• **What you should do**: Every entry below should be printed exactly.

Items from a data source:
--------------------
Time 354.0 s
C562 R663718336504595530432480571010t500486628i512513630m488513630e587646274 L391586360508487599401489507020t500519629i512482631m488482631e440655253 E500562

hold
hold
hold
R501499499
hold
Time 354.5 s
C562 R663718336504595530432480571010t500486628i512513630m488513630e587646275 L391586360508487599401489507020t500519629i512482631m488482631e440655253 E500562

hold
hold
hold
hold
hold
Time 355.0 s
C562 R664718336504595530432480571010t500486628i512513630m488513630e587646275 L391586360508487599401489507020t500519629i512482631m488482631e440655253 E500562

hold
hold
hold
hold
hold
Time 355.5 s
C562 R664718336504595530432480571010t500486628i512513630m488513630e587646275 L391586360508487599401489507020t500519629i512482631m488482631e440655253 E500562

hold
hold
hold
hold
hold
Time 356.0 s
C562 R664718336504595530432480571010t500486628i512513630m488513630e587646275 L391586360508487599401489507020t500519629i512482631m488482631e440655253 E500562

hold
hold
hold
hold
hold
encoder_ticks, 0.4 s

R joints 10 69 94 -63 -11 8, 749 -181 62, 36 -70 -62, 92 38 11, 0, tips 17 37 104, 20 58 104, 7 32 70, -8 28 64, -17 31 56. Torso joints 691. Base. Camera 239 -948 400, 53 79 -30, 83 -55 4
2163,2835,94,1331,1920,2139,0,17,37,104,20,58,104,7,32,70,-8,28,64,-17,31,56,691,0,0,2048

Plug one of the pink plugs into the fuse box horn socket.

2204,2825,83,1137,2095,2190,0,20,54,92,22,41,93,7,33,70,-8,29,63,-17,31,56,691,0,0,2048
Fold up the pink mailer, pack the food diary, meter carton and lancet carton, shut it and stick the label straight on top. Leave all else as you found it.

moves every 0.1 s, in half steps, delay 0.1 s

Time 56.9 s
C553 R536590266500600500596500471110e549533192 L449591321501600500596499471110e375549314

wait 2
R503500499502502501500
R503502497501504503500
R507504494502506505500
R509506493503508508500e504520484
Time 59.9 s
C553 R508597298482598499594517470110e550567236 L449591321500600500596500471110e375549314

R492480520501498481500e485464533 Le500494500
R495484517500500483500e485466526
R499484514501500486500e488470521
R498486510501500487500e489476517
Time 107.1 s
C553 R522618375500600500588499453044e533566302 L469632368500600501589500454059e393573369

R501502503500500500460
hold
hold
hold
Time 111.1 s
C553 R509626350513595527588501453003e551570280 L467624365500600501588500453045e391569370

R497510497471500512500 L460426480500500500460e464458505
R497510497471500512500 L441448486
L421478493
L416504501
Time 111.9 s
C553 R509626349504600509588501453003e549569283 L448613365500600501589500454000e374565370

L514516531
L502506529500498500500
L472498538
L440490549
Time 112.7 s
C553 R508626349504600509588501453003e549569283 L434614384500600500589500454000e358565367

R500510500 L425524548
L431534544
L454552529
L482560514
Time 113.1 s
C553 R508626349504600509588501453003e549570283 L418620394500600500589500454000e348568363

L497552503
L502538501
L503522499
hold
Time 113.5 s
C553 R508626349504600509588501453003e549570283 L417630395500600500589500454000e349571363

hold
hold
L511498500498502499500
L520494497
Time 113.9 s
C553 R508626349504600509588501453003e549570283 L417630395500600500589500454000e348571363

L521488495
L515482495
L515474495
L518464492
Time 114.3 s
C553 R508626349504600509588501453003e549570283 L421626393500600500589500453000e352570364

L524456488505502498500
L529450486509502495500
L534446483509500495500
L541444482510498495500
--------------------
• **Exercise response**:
Time 354.0 s
C562 R663718336504595530432480571010t500486628i512513630m488513630e587646274 L391586360508487599401489507020t500519629i512482631m488482631e440655253 E500562

hold
hold
hold
R501499499
hold
Time 354.5 s
C562 R663718336504595530432480571010t500486628i512513630m488513630e587646275 L391586360508487599401489507020t500519629i512482631m488482631e440655253 E500562

hold
hold
hold
hold
hold
Time 355.0 s
C562 R664718336504595530432480571010t500486628i512513630m488513630e587646275 L391586360508487599401489507020t500519629i512482631m488482631e440655253 E500562

hold
hold
hold
hold
hold
Time 355.5 s
C562 R664718336504595530432480571010t500486628i512513630m488513630e587646275 L391586360508487599401489507020t500519629i512482631m488482631e440655253 E500562

hold
hold
hold
hold
hold
Time 356.0 s
C562 R664718336504595530432480571010t500486628i512513630m488513630e587646275 L391586360508487599401489507020t500519629i512482631m488482631e440655253 E500562

hold
hold
hold
hold
hold
encoder_ticks, 0.4 s

R joints 10 69 94 -63 -11 8, 749 -181 62, 36 -70 -62, 92 38 11, 0, tips 17 37 104, 20 58 104, 7 32 70, -8 28 64, -17 31 56. Torso joints 691. Base. Camera 239 -948 400, 53 79 -30, 83 -55 4
2163,2835,94,1331,1920,2139,0,17,37,104,20,58,104,7,32,70,-8,28,64,-17,31,56,691,0,0,2048

Plug one of the pink plugs into the fuse box horn socket.

2204,2825,83,1137,2095,2190,0,20,54,92,22,41,93,7,33,70,-8,29,63,-17,31,56,691,0,0,2048
Fold up the pink mailer, pack the food diary, meter carton and lancet carton, shut it and stick the label straight on top. Leave all else as you found it.

moves every 0.1 s, in half steps, delay 0.1 s

Time 56.9 s
C553 R536590266500600500596500471110e549533192 L449591321501600500596499471110e375549314

wait 2
R503500499502502501500
R503502497501504503500
R507504494502506505500
R509506493503508508500e504520484
Time 59.9 s
C553 R508597298482598499594517470110e550567236 L449591321500600500596500471110e375549314

R492480520501498481500e485464533 Le500494500
R495484517500500483500e485466526
R499484514501500486500e488470521
R498486510501500487500e489476517
Time 107.1 s
C553 R522618375500600500588499453044e533566302 L469632368500600501589500454059e393573369

R501502503500500500460
hold
hold
hold
Time 111.1 s
C553 R509626350513595527588501453003e551570280 L467624365500600501588500453045e391569370

R497510497471500512500 L460426480500500500460e464458505
R497510497471500512500 L441448486
L421478493
L416504501
Time 111.9 s
C553 R509626349504600509588501453003e549569283 L448613365500600501589500454000e374565370

L514516531
L502506529500498500500
L472498538
L440490549
Time 112.7 s
C553 R508626349504600509588501453003e549569283 L434614384500600500589500454000e358565367

R500510500 L425524548
L431534544
L454552529
L482560514
Time 113.1 s
C553 R508626349504600509588501453003e549570283 L418620394500600500589500454000e348568363

L497552503
L502538501
L503522499
hold
Time 113.5 s
C553 R508626349504600509588501453003e549570283 L417630395500600500589500454000e349571363

hold
hold
L511498500498502499500
L520494497
Time 113.9 s
C553 R508626349504600509588501453003e549570283 L417630395500600500589500454000e348571363

L521488495
L515482495
L515474495
L518464492
Time 114.3 s
C553 R508626349504600509588501453003e549570283 L421626393500600500589500453000e352570364

L524456488505502498500
L529450486509502495500
L534446483509500495500
L541444482510498495500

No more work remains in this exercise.